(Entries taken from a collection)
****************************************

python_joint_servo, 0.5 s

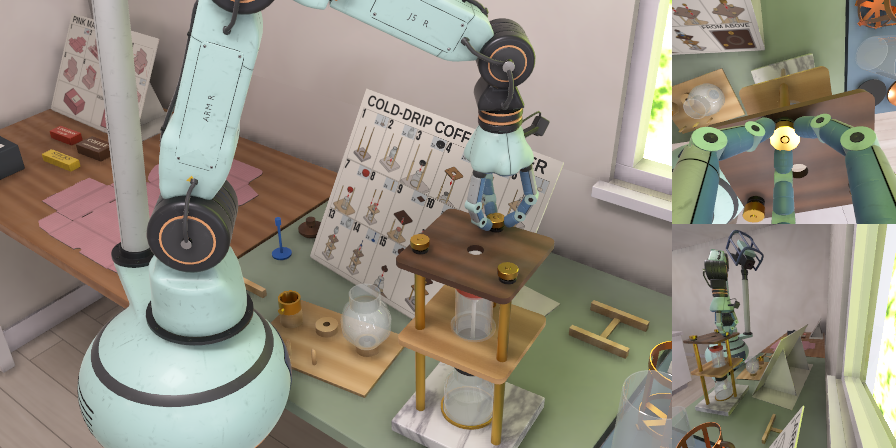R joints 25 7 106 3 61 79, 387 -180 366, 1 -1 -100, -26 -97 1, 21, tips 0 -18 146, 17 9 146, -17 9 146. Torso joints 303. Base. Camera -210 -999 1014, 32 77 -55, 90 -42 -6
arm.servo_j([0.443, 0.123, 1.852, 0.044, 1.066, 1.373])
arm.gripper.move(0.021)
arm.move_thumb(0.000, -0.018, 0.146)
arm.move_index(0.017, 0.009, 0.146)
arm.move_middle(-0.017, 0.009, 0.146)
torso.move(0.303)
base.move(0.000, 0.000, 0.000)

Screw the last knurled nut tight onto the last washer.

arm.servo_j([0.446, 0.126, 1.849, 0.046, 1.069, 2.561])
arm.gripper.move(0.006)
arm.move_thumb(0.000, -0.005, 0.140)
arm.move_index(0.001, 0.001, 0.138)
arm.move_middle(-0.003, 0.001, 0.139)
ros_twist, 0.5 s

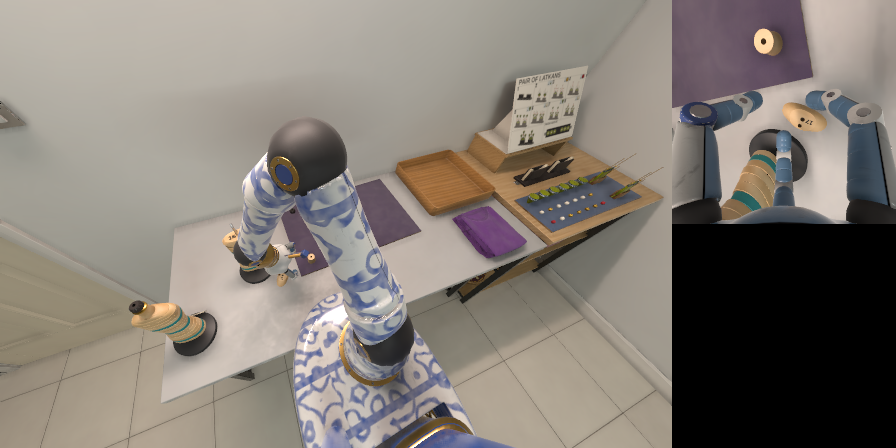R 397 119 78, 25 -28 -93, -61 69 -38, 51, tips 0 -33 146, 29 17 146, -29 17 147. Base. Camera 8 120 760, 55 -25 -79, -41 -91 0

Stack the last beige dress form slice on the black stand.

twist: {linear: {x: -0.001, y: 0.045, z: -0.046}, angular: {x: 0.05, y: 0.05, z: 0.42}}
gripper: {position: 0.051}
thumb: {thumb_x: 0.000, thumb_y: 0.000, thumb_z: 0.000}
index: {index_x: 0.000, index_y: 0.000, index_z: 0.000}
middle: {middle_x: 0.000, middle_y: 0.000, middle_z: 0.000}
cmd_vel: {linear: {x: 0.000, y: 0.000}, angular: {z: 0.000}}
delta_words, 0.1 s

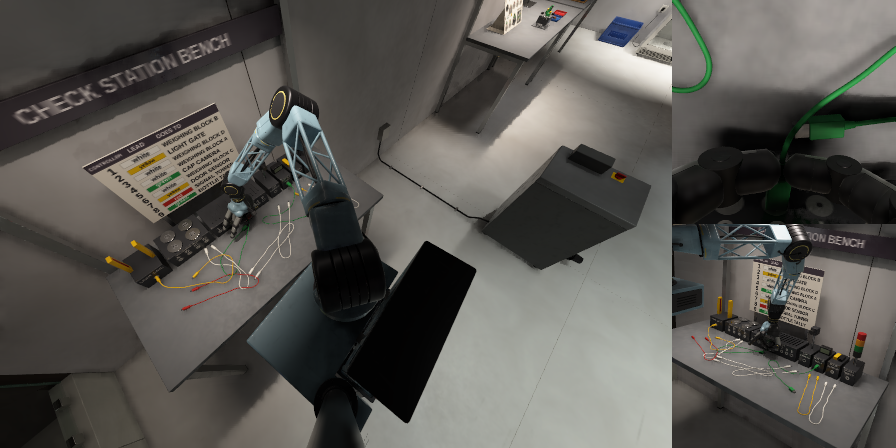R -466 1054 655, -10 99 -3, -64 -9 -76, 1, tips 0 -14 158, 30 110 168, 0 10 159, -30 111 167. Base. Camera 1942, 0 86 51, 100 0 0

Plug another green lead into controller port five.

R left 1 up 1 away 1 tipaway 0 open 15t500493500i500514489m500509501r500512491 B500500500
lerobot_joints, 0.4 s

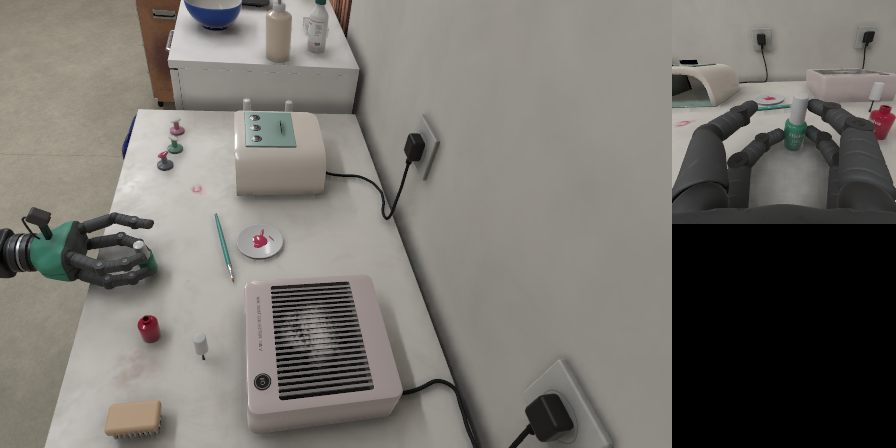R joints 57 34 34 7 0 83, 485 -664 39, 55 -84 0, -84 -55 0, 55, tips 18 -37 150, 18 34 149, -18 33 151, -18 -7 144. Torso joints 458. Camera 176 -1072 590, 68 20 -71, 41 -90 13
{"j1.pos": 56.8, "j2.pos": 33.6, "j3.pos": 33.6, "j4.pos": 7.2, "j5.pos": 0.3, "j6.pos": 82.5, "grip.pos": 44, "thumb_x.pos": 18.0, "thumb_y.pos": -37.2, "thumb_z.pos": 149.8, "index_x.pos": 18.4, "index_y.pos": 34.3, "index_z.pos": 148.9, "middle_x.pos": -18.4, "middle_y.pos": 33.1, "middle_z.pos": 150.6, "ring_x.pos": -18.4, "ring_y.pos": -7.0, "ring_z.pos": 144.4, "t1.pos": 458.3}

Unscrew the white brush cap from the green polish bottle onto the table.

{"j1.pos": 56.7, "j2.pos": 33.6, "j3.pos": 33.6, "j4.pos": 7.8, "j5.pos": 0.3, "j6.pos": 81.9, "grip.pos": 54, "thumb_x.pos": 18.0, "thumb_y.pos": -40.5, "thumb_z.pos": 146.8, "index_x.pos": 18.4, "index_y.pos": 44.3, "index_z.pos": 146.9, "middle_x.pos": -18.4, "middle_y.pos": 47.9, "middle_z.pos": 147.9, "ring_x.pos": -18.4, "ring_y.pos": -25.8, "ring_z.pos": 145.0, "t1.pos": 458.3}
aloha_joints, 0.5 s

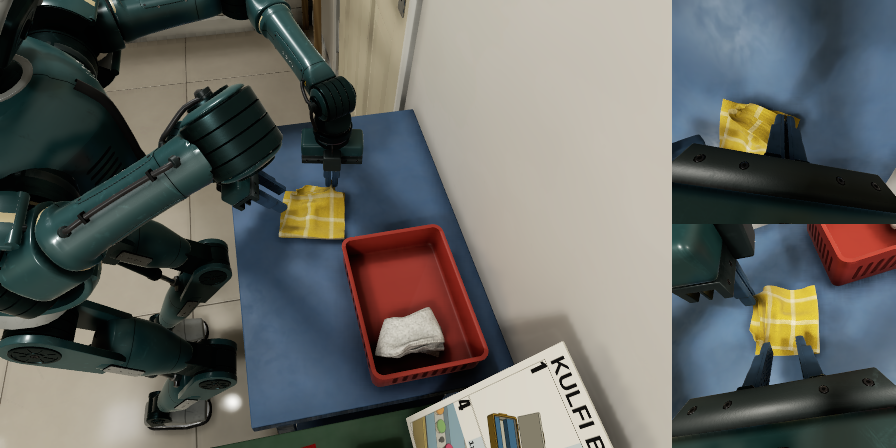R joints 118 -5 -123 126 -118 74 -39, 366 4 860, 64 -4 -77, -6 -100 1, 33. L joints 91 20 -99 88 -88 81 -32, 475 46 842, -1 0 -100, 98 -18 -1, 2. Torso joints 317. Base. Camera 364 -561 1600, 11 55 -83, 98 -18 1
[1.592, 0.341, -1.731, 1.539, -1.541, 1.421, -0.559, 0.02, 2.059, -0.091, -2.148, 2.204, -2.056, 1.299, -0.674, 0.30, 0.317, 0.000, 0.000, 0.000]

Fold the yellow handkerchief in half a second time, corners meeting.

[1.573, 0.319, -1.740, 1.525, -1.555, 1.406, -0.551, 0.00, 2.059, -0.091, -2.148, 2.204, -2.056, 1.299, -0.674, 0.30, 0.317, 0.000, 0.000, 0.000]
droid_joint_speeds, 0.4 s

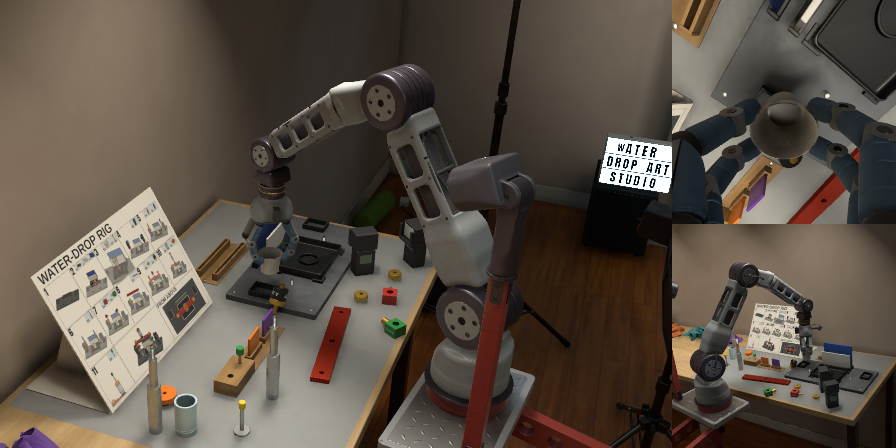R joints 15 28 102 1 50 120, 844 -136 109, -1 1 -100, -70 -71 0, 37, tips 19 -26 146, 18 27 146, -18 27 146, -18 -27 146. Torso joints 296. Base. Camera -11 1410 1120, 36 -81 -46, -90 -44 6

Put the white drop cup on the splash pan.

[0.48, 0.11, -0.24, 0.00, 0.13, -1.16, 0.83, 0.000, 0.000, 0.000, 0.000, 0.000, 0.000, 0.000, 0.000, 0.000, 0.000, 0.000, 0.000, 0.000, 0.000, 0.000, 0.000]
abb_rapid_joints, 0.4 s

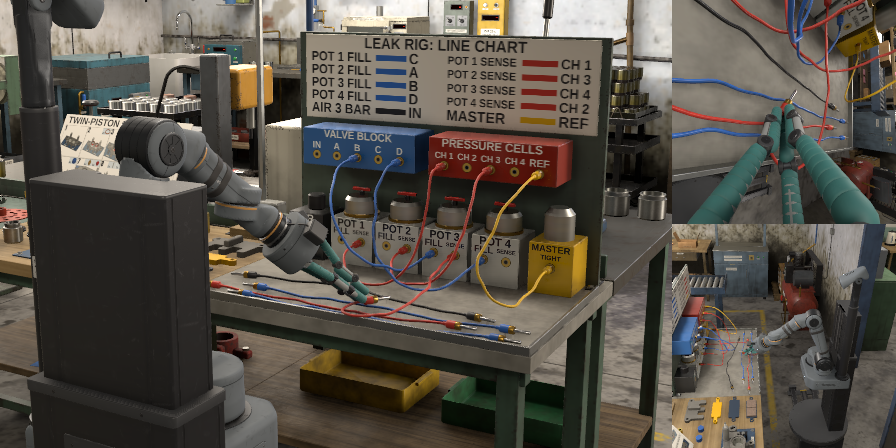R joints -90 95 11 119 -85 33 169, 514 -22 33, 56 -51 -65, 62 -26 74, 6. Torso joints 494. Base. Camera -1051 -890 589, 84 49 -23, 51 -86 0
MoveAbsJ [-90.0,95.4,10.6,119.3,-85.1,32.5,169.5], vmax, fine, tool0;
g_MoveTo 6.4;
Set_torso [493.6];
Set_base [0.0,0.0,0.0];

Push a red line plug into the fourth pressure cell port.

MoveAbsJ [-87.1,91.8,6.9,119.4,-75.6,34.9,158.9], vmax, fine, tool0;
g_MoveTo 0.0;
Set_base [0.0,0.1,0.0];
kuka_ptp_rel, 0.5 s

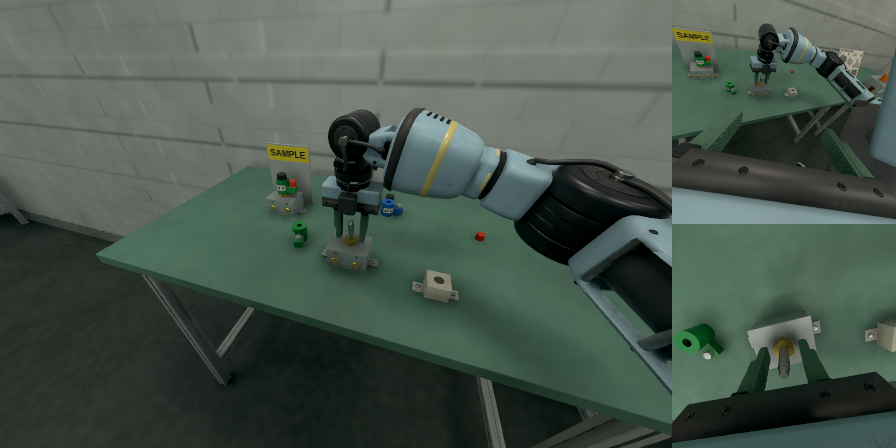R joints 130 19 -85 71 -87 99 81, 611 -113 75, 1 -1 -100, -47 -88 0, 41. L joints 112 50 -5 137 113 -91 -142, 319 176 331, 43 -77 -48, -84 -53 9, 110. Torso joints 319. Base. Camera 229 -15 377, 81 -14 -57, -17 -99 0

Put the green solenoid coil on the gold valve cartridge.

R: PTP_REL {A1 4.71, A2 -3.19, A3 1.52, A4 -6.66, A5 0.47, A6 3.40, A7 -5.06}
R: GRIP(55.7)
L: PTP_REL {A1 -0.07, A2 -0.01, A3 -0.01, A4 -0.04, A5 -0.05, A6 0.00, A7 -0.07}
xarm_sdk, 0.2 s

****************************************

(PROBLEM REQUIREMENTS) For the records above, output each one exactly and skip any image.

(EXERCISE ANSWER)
python_joint_servo, 0.5 s

R joints 25 7 106 3 61 79, 387 -180 366, 1 -1 -100, -26 -97 1, 21, tips 0 -18 146, 17 9 146, -17 9 146. Torso joints 303. Base. Camera -210 -999 1014, 32 77 -55, 90 -42 -6
arm.servo_j([0.443, 0.123, 1.852, 0.044, 1.066, 1.373])
arm.gripper.move(0.021)
arm.move_thumb(0.000, -0.018, 0.146)
arm.move_index(0.017, 0.009, 0.146)
arm.move_middle(-0.017, 0.009, 0.146)
torso.move(0.303)
base.move(0.000, 0.000, 0.000)

Screw the last knurled nut tight onto the last washer.

arm.servo_j([0.446, 0.126, 1.849, 0.046, 1.069, 2.561])
arm.gripper.move(0.006)
arm.move_thumb(0.000, -0.005, 0.140)
arm.move_index(0.001, 0.001, 0.138)
arm.move_middle(-0.003, 0.001, 0.139)
ros_twist, 0.5 s

R 397 119 78, 25 -28 -93, -61 69 -38, 51, tips 0 -33 146, 29 17 146, -29 17 147. Base. Camera 8 120 760, 55 -25 -79, -41 -91 0

Stack the last beige dress form slice on the black stand.

twist: {linear: {x: -0.001, y: 0.045, z: -0.046}, angular: {x: 0.05, y: 0.05, z: 0.42}}
gripper: {position: 0.051}
thumb: {thumb_x: 0.000, thumb_y: 0.000, thumb_z: 0.000}
index: {index_x: 0.000, index_y: 0.000, index_z: 0.000}
middle: {middle_x: 0.000, middle_y: 0.000, middle_z: 0.000}
cmd_vel: {linear: {x: 0.000, y: 0.000}, angular: {z: 0.000}}
delta_words, 0.1 s

R -466 1054 655, -10 99 -3, -64 -9 -76, 1, tips 0 -14 158, 30 110 168, 0 10 159, -30 111 167. Base. Camera 1942, 0 86 51, 100 0 0

Plug another green lead into controller port five.

R left 1 up 1 away 1 tipaway 0 open 15t500493500i500514489m500509501r500512491 B500500500
lerobot_joints, 0.4 s

R joints 57 34 34 7 0 83, 485 -664 39, 55 -84 0, -84 -55 0, 55, tips 18 -37 150, 18 34 149, -18 33 151, -18 -7 144. Torso joints 458. Camera 176 -1072 590, 68 20 -71, 41 -90 13
{"j1.pos": 56.8, "j2.pos": 33.6, "j3.pos": 33.6, "j4.pos": 7.2, "j5.pos": 0.3, "j6.pos": 82.5, "grip.pos": 44, "thumb_x.pos": 18.0, "thumb_y.pos": -37.2, "thumb_z.pos": 149.8, "index_x.pos": 18.4, "index_y.pos": 34.3, "index_z.pos": 148.9, "middle_x.pos": -18.4, "middle_y.pos": 33.1, "middle_z.pos": 150.6, "ring_x.pos": -18.4, "ring_y.pos": -7.0, "ring_z.pos": 144.4, "t1.pos": 458.3}

Unscrew the white brush cap from the green polish bottle onto the table.

{"j1.pos": 56.7, "j2.pos": 33.6, "j3.pos": 33.6, "j4.pos": 7.8, "j5.pos": 0.3, "j6.pos": 81.9, "grip.pos": 54, "thumb_x.pos": 18.0, "thumb_y.pos": -40.5, "thumb_z.pos": 146.8, "index_x.pos": 18.4, "index_y.pos": 44.3, "index_z.pos": 146.9, "middle_x.pos": -18.4, "middle_y.pos": 47.9, "middle_z.pos": 147.9, "ring_x.pos": -18.4, "ring_y.pos": -25.8, "ring_z.pos": 145.0, "t1.pos": 458.3}
aloha_joints, 0.5 s

R joints 118 -5 -123 126 -118 74 -39, 366 4 860, 64 -4 -77, -6 -100 1, 33. L joints 91 20 -99 88 -88 81 -32, 475 46 842, -1 0 -100, 98 -18 -1, 2. Torso joints 317. Base. Camera 364 -561 1600, 11 55 -83, 98 -18 1
[1.592, 0.341, -1.731, 1.539, -1.541, 1.421, -0.559, 0.02, 2.059, -0.091, -2.148, 2.204, -2.056, 1.299, -0.674, 0.30, 0.317, 0.000, 0.000, 0.000]

Fold the yellow handkerchief in half a second time, corners meeting.

[1.573, 0.319, -1.740, 1.525, -1.555, 1.406, -0.551, 0.00, 2.059, -0.091, -2.148, 2.204, -2.056, 1.299, -0.674, 0.30, 0.317, 0.000, 0.000, 0.000]
droid_joint_speeds, 0.4 s

R joints 15 28 102 1 50 120, 844 -136 109, -1 1 -100, -70 -71 0, 37, tips 19 -26 146, 18 27 146, -18 27 146, -18 -27 146. Torso joints 296. Base. Camera -11 1410 1120, 36 -81 -46, -90 -44 6

Put the white drop cup on the splash pan.

[0.48, 0.11, -0.24, 0.00, 0.13, -1.16, 0.83, 0.000, 0.000, 0.000, 0.000, 0.000, 0.000, 0.000, 0.000, 0.000, 0.000, 0.000, 0.000, 0.000, 0.000, 0.000, 0.000]
abb_rapid_joints, 0.4 s

R joints -90 95 11 119 -85 33 169, 514 -22 33, 56 -51 -65, 62 -26 74, 6. Torso joints 494. Base. Camera -1051 -890 589, 84 49 -23, 51 -86 0
MoveAbsJ [-90.0,95.4,10.6,119.3,-85.1,32.5,169.5], vmax, fine, tool0;
g_MoveTo 6.4;
Set_torso [493.6];
Set_base [0.0,0.0,0.0];

Push a red line plug into the fourth pressure cell port.

MoveAbsJ [-87.1,91.8,6.9,119.4,-75.6,34.9,158.9], vmax, fine, tool0;
g_MoveTo 0.0;
Set_base [0.0,0.1,0.0];
kuka_ptp_rel, 0.5 s

R joints 130 19 -85 71 -87 99 81, 611 -113 75, 1 -1 -100, -47 -88 0, 41. L joints 112 50 -5 137 113 -91 -142, 319 176 331, 43 -77 -48, -84 -53 9, 110. Torso joints 319. Base. Camera 229 -15 377, 81 -14 -57, -17 -99 0

Put the green solenoid coil on the gold valve cartridge.

R: PTP_REL {A1 4.71, A2 -3.19, A3 1.52, A4 -6.66, A5 0.47, A6 3.40, A7 -5.06}
R: GRIP(55.7)
L: PTP_REL {A1 -0.07, A2 -0.01, A3 -0.01, A4 -0.04, A5 -0.05, A6 0.00, A7 -0.07}
xarm_sdk, 0.2 s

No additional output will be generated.